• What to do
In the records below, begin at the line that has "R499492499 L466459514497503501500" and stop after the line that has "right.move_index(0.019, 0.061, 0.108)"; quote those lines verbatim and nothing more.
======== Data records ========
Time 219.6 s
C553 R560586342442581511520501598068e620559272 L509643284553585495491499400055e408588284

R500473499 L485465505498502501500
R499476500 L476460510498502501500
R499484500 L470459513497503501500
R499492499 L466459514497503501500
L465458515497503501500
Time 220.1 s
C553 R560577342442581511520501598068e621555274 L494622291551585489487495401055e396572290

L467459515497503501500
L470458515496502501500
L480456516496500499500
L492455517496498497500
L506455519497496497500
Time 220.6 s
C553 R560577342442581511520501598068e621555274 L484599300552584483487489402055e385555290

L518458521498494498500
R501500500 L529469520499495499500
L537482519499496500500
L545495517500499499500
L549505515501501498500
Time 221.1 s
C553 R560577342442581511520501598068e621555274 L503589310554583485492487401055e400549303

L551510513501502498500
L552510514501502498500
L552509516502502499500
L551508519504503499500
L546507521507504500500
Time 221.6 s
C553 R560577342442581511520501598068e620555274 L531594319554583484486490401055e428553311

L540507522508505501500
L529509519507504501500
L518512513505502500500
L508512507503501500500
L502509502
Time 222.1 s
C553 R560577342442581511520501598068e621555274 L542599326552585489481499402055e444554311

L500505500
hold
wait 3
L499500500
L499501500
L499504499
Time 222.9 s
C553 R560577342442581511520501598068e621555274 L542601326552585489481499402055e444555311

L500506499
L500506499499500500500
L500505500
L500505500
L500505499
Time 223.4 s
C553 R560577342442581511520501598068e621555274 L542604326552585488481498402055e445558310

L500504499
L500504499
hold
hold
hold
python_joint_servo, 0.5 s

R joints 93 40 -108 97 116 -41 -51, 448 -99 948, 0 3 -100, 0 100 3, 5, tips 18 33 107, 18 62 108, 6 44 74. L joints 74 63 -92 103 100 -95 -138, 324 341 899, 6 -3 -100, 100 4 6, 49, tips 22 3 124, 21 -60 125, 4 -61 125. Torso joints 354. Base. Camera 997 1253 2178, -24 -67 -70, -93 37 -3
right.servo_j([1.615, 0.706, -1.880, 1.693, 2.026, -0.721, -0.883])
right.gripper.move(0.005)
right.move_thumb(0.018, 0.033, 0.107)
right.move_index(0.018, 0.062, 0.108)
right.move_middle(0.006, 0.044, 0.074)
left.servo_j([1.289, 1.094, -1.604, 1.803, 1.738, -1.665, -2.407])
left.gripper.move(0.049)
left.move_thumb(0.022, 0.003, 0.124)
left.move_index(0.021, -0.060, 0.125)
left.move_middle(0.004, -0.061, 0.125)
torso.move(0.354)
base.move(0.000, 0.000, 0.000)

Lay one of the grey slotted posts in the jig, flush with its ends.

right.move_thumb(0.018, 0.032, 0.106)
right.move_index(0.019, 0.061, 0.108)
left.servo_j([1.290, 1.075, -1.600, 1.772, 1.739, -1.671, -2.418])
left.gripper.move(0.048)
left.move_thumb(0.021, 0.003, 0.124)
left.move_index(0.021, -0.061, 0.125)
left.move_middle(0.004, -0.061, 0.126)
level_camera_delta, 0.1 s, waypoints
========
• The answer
R499492499 L466459514497503501500
L465458515497503501500
Time 220.1 s
C553 R560577342442581511520501598068e621555274 L494622291551585489487495401055e396572290

L467459515497503501500
L470458515496502501500
L480456516496500499500
L492455517496498497500
L506455519497496497500
Time 220.6 s
C553 R560577342442581511520501598068e621555274 L484599300552584483487489402055e385555290

L518458521498494498500
R501500500 L529469520499495499500
L537482519499496500500
L545495517500499499500
L549505515501501498500
Time 221.1 s
C553 R560577342442581511520501598068e621555274 L503589310554583485492487401055e400549303

L551510513501502498500
L552510514501502498500
L552509516502502499500
L551508519504503499500
L546507521507504500500
Time 221.6 s
C553 R560577342442581511520501598068e620555274 L531594319554583484486490401055e428553311

L540507522508505501500
L529509519507504501500
L518512513505502500500
L508512507503501500500
L502509502
Time 222.1 s
C553 R560577342442581511520501598068e621555274 L542599326552585489481499402055e444554311

L500505500
hold
wait 3
L499500500
L499501500
L499504499
Time 222.9 s
C553 R560577342442581511520501598068e621555274 L542601326552585489481499402055e444555311

L500506499
L500506499499500500500
L500505500
L500505500
L500505499
Time 223.4 s
C553 R560577342442581511520501598068e621555274 L542604326552585488481498402055e445558310

L500504499
L500504499
hold
hold
hold
python_joint_servo, 0.5 s

R joints 93 40 -108 97 116 -41 -51, 448 -99 948, 0 3 -100, 0 100 3, 5, tips 18 33 107, 18 62 108, 6 44 74. L joints 74 63 -92 103 100 -95 -138, 324 341 899, 6 -3 -100, 100 4 6, 49, tips 22 3 124, 21 -60 125, 4 -61 125. Torso joints 354. Base. Camera 997 1253 2178, -24 -67 -70, -93 37 -3
right.servo_j([1.615, 0.706, -1.880, 1.693, 2.026, -0.721, -0.883])
right.gripper.move(0.005)
right.move_thumb(0.018, 0.033, 0.107)
right.move_index(0.018, 0.062, 0.108)
right.move_middle(0.006, 0.044, 0.074)
left.servo_j([1.289, 1.094, -1.604, 1.803, 1.738, -1.665, -2.407])
left.gripper.move(0.049)
left.move_thumb(0.022, 0.003, 0.124)
left.move_index(0.021, -0.060, 0.125)
left.move_middle(0.004, -0.061, 0.125)
torso.move(0.354)
base.move(0.000, 0.000, 0.000)

Lay one of the grey slotted posts in the jig, flush with its ends.

right.move_thumb(0.018, 0.032, 0.106)
right.move_index(0.019, 0.061, 0.108)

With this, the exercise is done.